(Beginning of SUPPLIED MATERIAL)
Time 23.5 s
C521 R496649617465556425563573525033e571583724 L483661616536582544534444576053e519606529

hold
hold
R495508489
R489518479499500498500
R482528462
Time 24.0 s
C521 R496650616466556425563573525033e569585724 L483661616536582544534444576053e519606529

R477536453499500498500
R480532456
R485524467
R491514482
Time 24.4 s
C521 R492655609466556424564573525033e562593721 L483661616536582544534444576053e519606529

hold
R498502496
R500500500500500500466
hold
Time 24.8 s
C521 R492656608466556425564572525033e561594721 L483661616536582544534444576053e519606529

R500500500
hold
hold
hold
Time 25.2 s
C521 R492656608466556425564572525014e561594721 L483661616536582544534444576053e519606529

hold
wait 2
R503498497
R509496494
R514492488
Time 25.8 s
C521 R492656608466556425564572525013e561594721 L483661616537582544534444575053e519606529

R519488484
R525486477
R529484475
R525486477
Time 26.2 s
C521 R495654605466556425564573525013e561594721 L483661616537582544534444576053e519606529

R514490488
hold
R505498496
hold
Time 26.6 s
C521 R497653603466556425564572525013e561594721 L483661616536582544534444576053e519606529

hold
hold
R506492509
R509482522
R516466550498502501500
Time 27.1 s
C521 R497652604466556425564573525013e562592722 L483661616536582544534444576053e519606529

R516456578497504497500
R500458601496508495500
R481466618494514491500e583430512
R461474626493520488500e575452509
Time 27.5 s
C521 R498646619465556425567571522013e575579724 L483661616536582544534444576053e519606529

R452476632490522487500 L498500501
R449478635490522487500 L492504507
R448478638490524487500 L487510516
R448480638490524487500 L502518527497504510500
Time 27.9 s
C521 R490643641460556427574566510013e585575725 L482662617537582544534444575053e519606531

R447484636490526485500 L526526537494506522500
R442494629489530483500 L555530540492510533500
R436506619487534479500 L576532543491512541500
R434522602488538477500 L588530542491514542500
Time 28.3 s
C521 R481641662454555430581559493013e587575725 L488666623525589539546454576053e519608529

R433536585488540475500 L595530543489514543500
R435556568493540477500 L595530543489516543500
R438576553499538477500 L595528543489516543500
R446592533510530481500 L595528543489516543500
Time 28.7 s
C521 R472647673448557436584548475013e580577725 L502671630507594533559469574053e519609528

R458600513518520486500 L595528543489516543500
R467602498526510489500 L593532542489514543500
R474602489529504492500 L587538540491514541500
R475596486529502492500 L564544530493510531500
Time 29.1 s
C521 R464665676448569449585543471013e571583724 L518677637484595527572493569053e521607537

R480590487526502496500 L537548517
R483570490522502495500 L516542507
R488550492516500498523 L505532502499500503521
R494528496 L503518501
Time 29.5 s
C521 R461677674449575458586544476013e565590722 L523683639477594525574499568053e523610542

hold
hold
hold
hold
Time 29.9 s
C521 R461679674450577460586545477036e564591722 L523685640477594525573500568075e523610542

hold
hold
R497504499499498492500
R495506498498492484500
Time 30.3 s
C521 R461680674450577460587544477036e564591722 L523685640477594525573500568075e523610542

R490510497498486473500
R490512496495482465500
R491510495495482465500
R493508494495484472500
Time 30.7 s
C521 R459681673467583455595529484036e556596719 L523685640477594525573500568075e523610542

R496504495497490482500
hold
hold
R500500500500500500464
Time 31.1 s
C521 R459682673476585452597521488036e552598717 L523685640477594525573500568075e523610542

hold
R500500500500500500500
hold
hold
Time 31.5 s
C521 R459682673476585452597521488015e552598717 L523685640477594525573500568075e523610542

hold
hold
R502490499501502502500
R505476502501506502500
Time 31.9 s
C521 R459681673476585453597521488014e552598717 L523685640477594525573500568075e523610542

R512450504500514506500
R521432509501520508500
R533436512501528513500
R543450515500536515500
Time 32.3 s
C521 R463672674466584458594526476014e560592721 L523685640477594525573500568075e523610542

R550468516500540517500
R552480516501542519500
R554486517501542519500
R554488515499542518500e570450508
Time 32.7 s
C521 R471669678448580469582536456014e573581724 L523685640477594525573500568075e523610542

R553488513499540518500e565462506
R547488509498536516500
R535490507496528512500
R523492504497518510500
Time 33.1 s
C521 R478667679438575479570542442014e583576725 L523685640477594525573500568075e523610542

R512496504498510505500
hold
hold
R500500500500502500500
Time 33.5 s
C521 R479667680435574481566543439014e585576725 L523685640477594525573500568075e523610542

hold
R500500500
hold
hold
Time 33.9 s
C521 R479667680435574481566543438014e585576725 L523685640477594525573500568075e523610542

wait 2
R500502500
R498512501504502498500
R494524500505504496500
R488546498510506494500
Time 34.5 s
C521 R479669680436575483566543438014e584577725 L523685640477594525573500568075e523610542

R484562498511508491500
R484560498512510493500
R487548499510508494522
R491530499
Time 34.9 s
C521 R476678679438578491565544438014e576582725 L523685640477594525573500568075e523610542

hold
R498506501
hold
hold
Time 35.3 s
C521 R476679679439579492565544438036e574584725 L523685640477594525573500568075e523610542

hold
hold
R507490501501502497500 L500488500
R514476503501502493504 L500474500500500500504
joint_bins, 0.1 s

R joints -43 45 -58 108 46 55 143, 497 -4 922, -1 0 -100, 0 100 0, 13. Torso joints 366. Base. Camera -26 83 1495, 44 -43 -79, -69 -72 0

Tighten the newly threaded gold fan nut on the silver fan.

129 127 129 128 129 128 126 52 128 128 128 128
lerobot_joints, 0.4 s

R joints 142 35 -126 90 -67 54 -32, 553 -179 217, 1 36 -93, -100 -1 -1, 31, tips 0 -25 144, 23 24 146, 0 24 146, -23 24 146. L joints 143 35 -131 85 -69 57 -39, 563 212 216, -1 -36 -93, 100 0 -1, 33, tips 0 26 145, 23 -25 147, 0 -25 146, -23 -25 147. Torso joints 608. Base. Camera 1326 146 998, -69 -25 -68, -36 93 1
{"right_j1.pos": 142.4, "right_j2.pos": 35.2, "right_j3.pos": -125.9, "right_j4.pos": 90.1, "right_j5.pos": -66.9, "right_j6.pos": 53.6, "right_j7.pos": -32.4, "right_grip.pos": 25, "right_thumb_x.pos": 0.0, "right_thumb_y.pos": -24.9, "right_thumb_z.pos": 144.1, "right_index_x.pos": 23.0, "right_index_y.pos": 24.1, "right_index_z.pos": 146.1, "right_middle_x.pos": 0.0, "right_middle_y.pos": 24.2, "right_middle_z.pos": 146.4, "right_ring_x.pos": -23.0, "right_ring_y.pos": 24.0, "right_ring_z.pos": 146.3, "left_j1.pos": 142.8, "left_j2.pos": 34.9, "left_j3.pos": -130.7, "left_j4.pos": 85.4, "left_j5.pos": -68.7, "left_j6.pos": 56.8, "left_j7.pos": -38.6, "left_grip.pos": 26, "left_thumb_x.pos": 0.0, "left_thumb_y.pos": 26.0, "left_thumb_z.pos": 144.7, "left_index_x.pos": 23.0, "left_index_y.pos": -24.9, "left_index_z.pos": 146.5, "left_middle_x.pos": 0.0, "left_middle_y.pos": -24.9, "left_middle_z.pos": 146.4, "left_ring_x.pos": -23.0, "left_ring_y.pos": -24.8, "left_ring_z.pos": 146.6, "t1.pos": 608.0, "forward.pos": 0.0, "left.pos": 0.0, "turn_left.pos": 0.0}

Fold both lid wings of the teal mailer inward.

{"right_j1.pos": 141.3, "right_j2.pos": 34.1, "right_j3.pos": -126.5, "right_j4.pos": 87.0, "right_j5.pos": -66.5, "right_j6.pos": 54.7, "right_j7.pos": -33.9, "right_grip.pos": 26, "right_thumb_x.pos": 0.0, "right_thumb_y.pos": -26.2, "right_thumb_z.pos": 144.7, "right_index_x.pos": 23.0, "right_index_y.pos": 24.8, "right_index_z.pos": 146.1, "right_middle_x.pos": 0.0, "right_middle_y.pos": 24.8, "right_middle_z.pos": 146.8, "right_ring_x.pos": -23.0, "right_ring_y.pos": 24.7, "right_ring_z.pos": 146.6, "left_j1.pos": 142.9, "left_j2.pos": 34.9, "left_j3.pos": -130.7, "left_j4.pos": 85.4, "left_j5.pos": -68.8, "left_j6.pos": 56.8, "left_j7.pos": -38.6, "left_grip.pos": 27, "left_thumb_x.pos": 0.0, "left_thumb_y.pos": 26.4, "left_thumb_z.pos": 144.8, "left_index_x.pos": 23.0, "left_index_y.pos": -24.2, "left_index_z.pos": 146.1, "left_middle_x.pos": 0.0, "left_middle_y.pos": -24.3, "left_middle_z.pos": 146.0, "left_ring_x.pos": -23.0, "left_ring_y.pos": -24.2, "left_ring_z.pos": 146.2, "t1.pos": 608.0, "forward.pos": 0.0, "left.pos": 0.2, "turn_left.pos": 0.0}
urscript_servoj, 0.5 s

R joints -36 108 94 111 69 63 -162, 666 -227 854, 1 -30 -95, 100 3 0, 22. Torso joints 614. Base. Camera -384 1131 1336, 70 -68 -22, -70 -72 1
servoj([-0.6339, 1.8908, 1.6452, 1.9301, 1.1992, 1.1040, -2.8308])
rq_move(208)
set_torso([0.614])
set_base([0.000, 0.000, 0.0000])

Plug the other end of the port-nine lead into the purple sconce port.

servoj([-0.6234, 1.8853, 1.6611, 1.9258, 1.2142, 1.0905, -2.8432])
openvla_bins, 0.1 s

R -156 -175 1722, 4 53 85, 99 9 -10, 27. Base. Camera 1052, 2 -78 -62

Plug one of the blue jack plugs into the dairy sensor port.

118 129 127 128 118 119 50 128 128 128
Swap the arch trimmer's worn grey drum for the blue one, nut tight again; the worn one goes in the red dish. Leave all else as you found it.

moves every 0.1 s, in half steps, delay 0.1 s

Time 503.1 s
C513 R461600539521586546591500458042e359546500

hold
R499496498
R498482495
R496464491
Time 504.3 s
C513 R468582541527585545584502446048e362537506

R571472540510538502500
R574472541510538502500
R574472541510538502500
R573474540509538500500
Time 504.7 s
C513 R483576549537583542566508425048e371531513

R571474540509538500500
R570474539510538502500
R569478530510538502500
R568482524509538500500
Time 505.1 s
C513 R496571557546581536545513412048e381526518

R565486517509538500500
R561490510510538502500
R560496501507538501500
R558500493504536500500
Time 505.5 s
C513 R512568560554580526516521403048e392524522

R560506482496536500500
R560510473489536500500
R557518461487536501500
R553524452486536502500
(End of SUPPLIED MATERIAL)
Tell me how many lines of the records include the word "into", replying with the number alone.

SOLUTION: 2